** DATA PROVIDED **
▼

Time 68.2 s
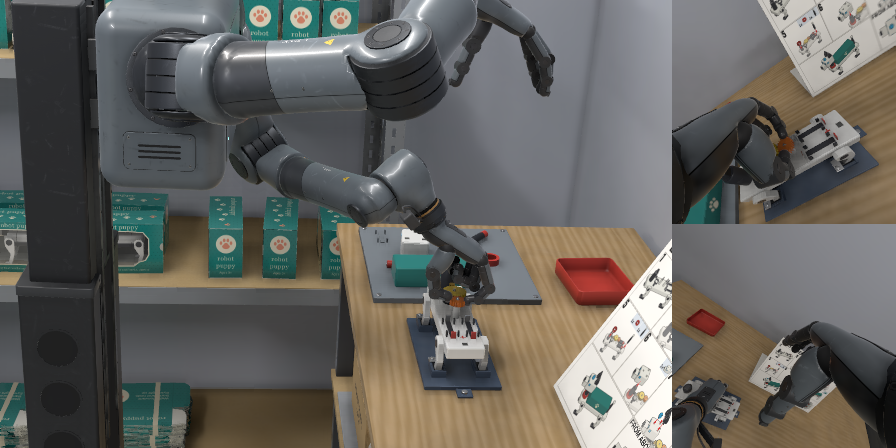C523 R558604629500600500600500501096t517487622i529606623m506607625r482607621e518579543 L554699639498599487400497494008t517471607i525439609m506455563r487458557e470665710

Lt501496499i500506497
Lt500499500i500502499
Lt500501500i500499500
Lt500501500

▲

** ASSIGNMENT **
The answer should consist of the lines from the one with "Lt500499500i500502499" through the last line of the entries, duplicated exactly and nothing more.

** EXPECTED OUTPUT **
Lt500499500i500502499
Lt500501500i500499500
Lt500501500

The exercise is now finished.